We have just reached the end of a short project collaborating with Atmospheric Geochemists at the universities of Edinburgh and Bristol. After they purchased two machines each, both with dual Intel Xeon Ivy-bridge 12-core CPUs and NVIDIA Tesla K20x GPUs, EPCC was tasked to investigate the feasability of using the GPUs to improve the performance of their software.

First we spoke with Dr Matt Rigby and Dr Anita Ganesan from Bristol. They have developed a Fortran code that implements a Hierarchical Markov Chain Monte Carlo model of Greenhouse gas emissions, essentially a probabilistic approach to solving the 'inverse problem' of inferring a set of parameters which describe emission processes from a set of trace atmospheric gas measurements over time at local or regional scale. In common with all Monte Carlo methods, the algorithm alternates between a proposal, where a random change to one of the state variable is made, and then a probabilistic accept or reject, depending on the calculated likelihood of the change.

At first glance this might not seem easily amenable to parallelism, since every step must happen in strict sequence. However, there is actually significant computation involved in calculating the acceptance probability of a change, involving matrix and vector operations with 1000s of elements, which had potential for GPU acceleration. In order to use CUDA in tandem with Fortran, without being tied to the PGI compiler's CUDA Fortan language extensions, I refactored the code to allow a simple C layer to be interposed between the main Fortran code, and CUDA kernels. In the end, the refactoring and associated optimisation resulted in speedups of 2.8x even on the CPU, increasing to 3.3x when the GPU was used, despite only porting one of the six main computational kernels to CUDA. There is certainly scope for further gains if the rest of the code is modified to use CUDA, not least because the need for data to be moved back and forth from CPU to GPU at every iteration will be reduced. 

It was really fun to spend some time working with CUDA in the context of a real code, and also a good learning experience to make use of the CuBLAS library along with standard CUDA C kernels.  We intend to continue the development of the GPU port via an MSc in HPC student project during the summer of 2015.

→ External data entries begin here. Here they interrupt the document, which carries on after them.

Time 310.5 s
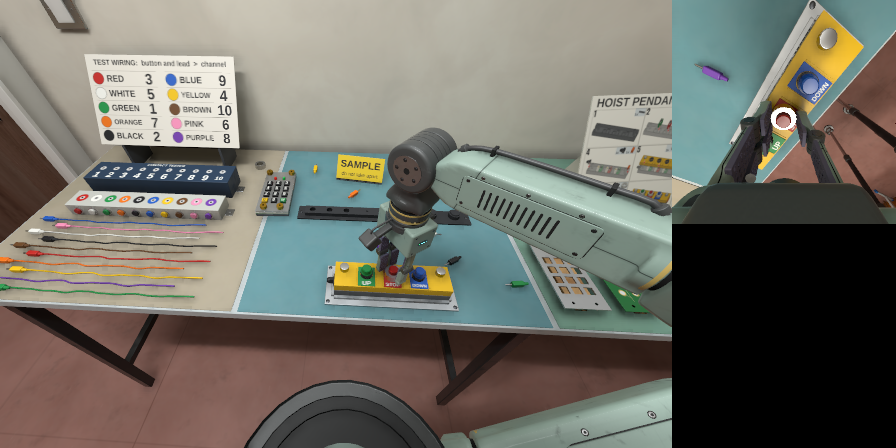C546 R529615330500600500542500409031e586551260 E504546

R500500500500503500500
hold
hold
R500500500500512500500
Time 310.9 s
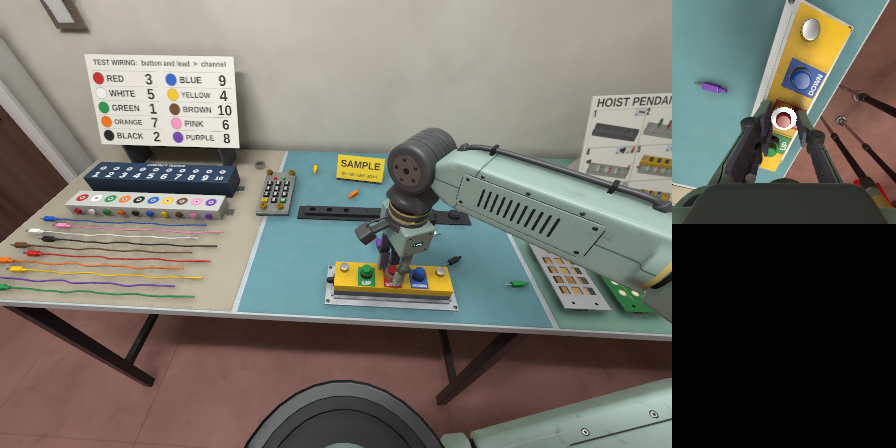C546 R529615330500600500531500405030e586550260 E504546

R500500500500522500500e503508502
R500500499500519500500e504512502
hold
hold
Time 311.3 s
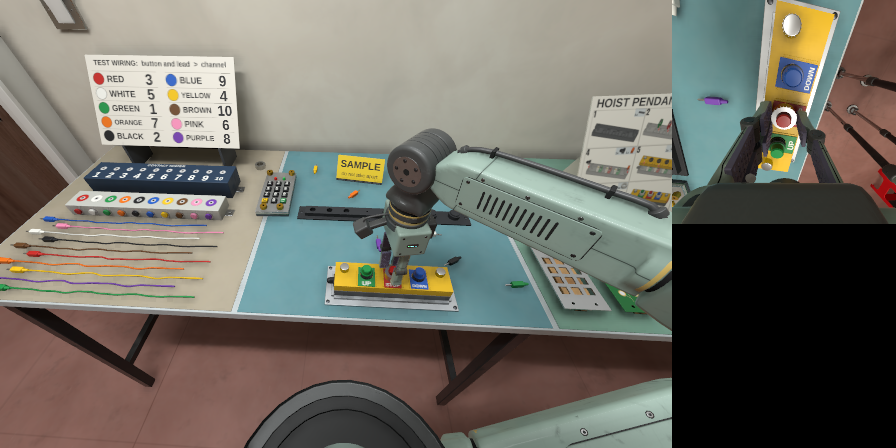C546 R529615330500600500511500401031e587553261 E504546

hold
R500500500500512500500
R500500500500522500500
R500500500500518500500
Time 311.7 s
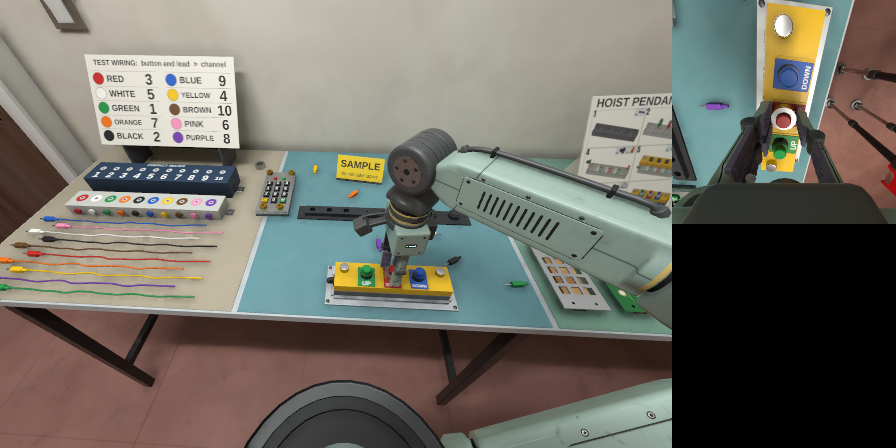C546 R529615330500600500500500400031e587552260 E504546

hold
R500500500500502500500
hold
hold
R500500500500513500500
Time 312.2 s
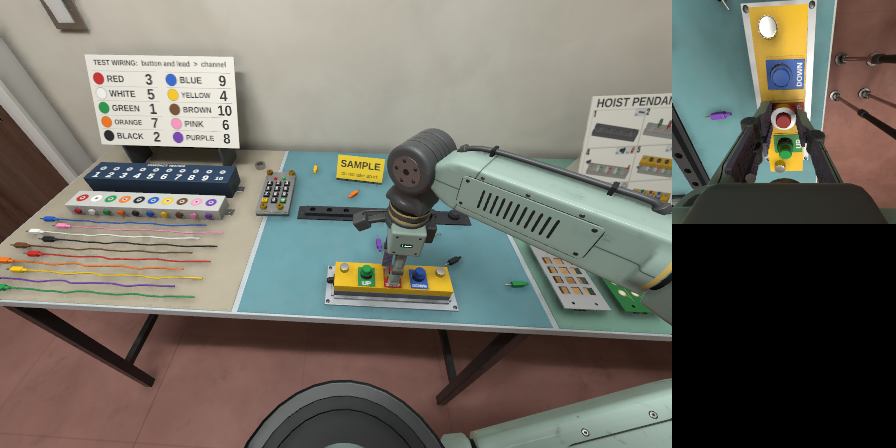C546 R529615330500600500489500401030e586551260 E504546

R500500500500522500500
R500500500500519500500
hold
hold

GEOS-Chem: modelling global 3D chemical transport

In the second part of the project, we investigated the GEOS-Chem code, used by Prof. Paul Palmer's group in Edinburgh. GEOS-Chem is a large and complex program which implements a global 3D chemical transport model, with a large user and developer group worldwide. It models the dynamics and chemical processes in the atmosphere, and as well as interactions with land and ocean processes. Although we only got access to the code and a test case near the end of the project, we were able to carry out detailed profiling of the code, which is currently parallelised using OpenMP. The key routines for performance have been identified, and we made recommendations for how these could be ported to GPU. However, unlike the first code, GEOS-Chem has quite a flat profile, and to so gain the full benefit of GPUs a large amount of code would need to be ported - not an easy task!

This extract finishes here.